Last night, I received an email informing me that I got through the second screening and that I will be interviewed today for the third and final screening procedure. My first reaction was to squeal like a real spaz. But then my eyes zeroed in on the words PANEL INTERVIEW.
"Shit," I said.
I suck, and by suck I mean reaaaallllyyy SUCK, at interviews. The mere thought of sitting (or standing) in front of the whole CAMP OT department to answer questions that would decide whether I go to Sweden or not is enough to give me a panic attack. And I've never even had a panic attack in my life!
I swear, I'm a POS interviewee. When I was in my senior year of high school, I qualified for the UP INTARMED program and part of the screening is an interview. Nope, that's a story I vowed never to tell again. I'd like to keep that memory tucked deep within my subconscious because I hate to relive that failure of epic proportions. Anyway, the fact of the matter is: me and interviews? Just no. That's a disaster waiting to happen.

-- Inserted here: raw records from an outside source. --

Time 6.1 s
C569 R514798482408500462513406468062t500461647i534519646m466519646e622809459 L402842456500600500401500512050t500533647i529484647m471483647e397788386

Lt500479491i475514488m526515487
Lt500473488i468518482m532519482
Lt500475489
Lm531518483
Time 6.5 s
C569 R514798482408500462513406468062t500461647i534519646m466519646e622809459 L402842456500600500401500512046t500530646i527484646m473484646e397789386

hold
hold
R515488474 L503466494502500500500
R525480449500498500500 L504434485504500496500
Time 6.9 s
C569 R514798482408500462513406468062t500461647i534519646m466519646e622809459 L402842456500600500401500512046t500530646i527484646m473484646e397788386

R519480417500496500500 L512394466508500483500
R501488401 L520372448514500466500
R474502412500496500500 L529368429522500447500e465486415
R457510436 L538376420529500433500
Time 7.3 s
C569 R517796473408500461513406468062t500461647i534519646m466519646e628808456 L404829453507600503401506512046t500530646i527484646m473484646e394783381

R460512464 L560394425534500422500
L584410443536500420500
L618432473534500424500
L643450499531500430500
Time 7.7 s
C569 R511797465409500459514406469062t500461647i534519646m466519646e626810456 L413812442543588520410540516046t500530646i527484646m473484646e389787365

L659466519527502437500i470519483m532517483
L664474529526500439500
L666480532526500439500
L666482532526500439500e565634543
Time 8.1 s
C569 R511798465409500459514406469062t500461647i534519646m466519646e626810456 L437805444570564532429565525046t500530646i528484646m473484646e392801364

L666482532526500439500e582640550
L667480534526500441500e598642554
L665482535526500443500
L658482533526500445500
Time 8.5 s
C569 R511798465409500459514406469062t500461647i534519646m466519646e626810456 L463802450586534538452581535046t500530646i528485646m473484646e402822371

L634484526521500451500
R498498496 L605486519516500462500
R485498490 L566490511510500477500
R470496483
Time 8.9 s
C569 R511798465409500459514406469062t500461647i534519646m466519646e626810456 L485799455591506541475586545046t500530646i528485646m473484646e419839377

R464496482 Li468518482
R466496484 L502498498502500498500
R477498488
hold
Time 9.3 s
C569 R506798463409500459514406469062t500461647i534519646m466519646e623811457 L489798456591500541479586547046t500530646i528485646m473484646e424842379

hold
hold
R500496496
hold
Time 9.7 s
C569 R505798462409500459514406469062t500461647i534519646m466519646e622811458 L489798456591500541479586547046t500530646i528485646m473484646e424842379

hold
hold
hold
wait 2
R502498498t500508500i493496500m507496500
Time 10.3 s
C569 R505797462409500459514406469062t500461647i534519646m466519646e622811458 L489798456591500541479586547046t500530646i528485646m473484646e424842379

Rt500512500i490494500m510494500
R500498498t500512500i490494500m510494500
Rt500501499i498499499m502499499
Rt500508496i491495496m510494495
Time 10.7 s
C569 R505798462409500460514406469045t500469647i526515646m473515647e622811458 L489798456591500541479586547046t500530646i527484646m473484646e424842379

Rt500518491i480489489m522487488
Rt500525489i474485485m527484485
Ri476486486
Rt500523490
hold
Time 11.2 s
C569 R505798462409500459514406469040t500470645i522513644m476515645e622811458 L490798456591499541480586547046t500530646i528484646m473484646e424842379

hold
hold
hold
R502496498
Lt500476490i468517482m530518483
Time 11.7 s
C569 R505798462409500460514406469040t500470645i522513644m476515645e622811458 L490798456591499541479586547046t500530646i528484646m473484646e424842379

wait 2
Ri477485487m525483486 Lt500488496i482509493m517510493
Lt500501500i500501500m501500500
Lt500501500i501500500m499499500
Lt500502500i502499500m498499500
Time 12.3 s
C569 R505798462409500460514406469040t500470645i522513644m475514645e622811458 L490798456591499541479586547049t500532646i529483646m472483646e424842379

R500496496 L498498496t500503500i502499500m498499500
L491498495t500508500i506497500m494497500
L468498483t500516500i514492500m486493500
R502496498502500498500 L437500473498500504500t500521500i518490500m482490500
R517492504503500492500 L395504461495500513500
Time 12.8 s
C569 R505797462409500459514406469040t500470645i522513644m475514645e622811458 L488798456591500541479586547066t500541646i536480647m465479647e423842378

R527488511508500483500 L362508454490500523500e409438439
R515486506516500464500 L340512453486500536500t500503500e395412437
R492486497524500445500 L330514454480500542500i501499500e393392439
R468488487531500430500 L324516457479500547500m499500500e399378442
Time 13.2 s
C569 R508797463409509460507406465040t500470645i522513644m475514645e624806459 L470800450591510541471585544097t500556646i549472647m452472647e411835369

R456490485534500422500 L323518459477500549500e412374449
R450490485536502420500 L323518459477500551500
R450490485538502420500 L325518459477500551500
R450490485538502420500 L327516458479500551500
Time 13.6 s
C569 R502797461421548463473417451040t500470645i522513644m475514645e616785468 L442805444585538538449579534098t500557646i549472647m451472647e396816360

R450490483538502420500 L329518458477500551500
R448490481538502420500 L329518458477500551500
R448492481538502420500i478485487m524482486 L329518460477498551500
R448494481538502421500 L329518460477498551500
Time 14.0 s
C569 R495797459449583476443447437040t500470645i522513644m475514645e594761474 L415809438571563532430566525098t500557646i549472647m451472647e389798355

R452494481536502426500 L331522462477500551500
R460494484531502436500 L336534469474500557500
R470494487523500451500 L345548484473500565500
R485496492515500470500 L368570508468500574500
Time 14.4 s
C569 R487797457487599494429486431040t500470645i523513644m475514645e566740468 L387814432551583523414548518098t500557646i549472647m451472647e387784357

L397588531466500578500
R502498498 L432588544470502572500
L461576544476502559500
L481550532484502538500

I'm a writer by nature. If I haven't made that abundantly clear, I'm saying it again. I express myself better with the written word (check out my post from August 4th to read more about this).
It did not surprise me that my interview this morning SUCKED ASS. You know those stupid Yahoo! Answers questions and answers they post on 9gag? If my interview had a transcription, it could very easily replace those Y!Answers posts. Ugh. I feel like I should just give up on the idea of Sweden right now...
But no. I refuse to give in. I want this exchange program more than my next breath and I'm willing to do anything to get in... even fool myself into believing that I have a chance.
And now, let the waiting - and agonizing - begin.